Elliott Estate

78 Pa. D. & C. 406, 1951 Pa. Dist. & Cnty. Dec. LEXIS 194
CourtPennsylvania Orphans' Court, Schuylkill County
DecidedFebruary 26, 1951
Docketno. 17
StatusPublished

This text of 78 Pa. D. & C. 406 (Elliott Estate) is published on Counsel Stack Legal Research, covering Pennsylvania Orphans' Court, Schuylkill County primary law. Counsel Stack provides free access to over 12 million legal documents including statutes, case law, regulations, and constitutions.

Bluebook
Elliott Estate, 78 Pa. D. & C. 406, 1951 Pa. Dist. & Cnty. Dec. LEXIS 194 (Pa. Super. Ct. 1951).

Opinion

Gangloff, P. J.,

— Nevin E. Elliott died on May 6, 1948, intestate, leaving to survive him his spouse, Marion Elliott, and his parents, Edward J. and Mary E. Elliott, as his heirs and next of kin entitled to his estate under our Intestate Act of 1947. Under the provisions of that act the surviving spouse is entitled to the “first ten thousand dollars in value and one-half of the balance” of decedent’s estate and his surviving parents take the remaining one half as tenants by entireties. Of course, these interests are subject to debts, funeral and administration expenses and taxes.

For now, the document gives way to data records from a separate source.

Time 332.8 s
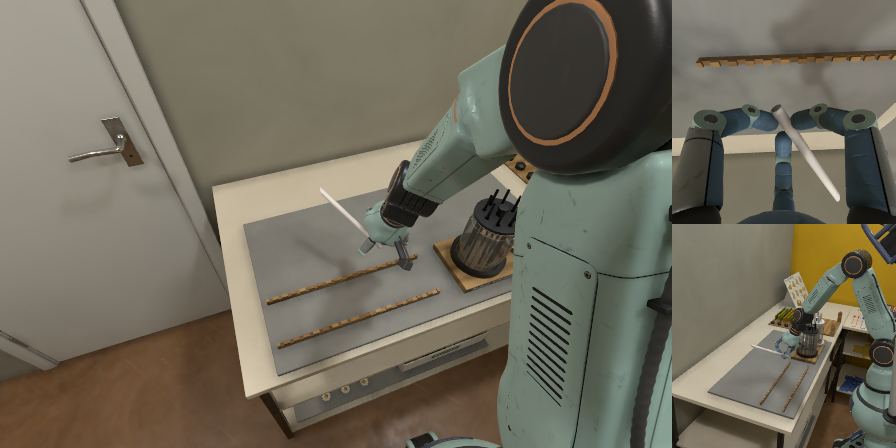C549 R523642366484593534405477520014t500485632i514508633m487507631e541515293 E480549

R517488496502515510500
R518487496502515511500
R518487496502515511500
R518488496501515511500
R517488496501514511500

The Federal estate tax paid thus far is $2,319.71, plus $76.95, or $2,396.66. Final clearance has not been received and according to letter of February 13, 1951, from the Collector of Internal Revenue, it may require as many as six months for the bureau to complete a final audit of the tax liability. Until that final audit is completed there will remain the question of whether the amount already paid represents payment [407]*407in full of the Federal estate tax. The accountant will retain sufficient cash to cover possible additional estate taxes.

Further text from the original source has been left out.